Do UOL, em São Paulo

26/09/2013 06h00Atualizada em 26/09/2013 20h42

Um estudo conduzido por uma dupla de cosmólogos, nome dado aos cientistas que se especializam na pesquisa do cosmos, ousa ao contrariar uma teoria consolidada há décadas: a de que o Universo é plano. De acordo com pesquisa feita por Andrew Liddle e Marina Cortês, da Universidade de Edimburgo, no Reino Unido, toda a existência do que conhecemos por vida está, na verdade, contida em um ambiente curvo, com formato convexo, semelhante ao de uma ondulação.

A afirmação dos cientistas é destaque no meio científico e nas páginas da mais recente edição do periódico Physical Review Letters.

Para corroborar sua tese, Liddle e Cortês analisaram evidências compiladas por um equipamento da Nasa (Agência Espacial Norte-Americana) em 2004, que já apontava uma assimetria no Universo.

À época da divulgação dos dados do equipamento, porém, especialistas duvidaram de sua veracidade, acreditando que um outro equipamento que viria a ser lançado pela Agência Espacial Europeia (ESA, na sigla em inglês) traria dados condizentes com um Universo plano. Entretanto, os resultados do equipamento da ESA também apontaram para um modelo curvo.

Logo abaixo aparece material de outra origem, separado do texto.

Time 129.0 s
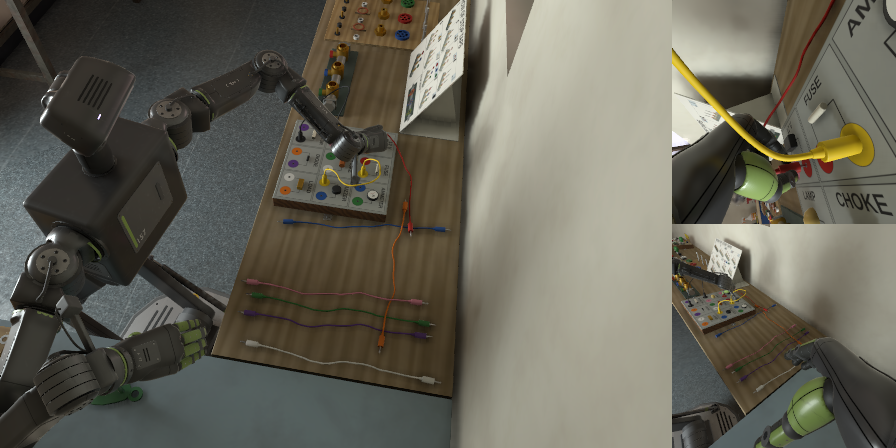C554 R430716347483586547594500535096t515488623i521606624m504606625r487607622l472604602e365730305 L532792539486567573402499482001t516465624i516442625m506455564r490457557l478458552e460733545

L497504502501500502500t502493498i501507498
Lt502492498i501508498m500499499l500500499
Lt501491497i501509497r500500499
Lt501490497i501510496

Ao combinar os dados obtidos pela Nasa aos da ESA, os pesquisadores passaram a afirmar que, sim, o Universo é assimétrico.

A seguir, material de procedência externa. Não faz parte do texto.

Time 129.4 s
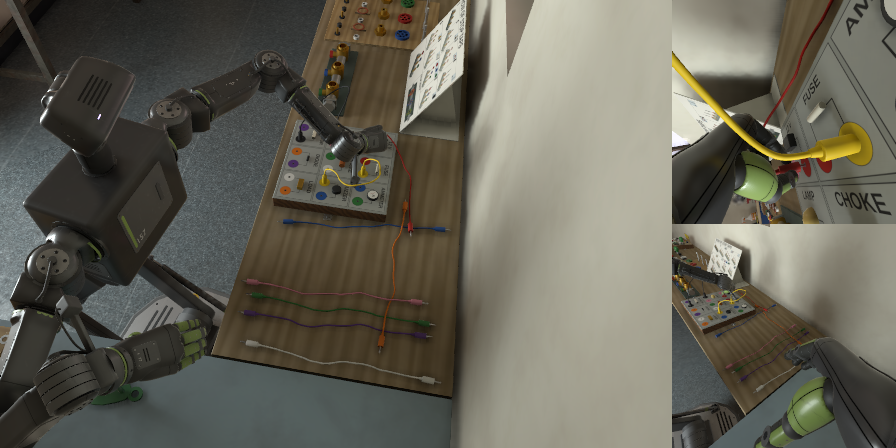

Segundo o estudo da dupla, a explicação para isso remeteria ao período que se sucedeu imediatamente após a formação do Big Bang, a grande "explosão" cósmica que deu origem ao Universo.

Neste momento, o Universo teria se expandido em diferentes magnitudes e direções em uma fração de segundo, dando origem ao formato curvo que a dupla alega ter descoberto. Liddle e Cortês se referem a esse período usando um desdobramento de uma teoria chamada "inflação cósmica".

Origem do Universo

Contudo, parte da comunidade científica põe em xeque a descoberta dos pesquisadores, alegando que essa versão seria mais um acaso estatístico e comparando-o, por exemplo, à probabilidade de que uma moeda caia com a mesma face virada para cima por mais de mil vezes consecutivas.

"Se as anomalias registradas em nosso estudo se comprovarem, elas podem oferecer um conhecimento sem precedentes e em grande nível de detalhes sobre o início do Universo", disse Liddle à revista Nature, uma das mais respeitadas no meio científico.

O cientista reconhece que a descoberta ainda é uma "especulação" e que mais medições baseadas nos novos dados devem ser feitas para determinar se, afinal, estamos todos inseridos em um universo plano ou curvo.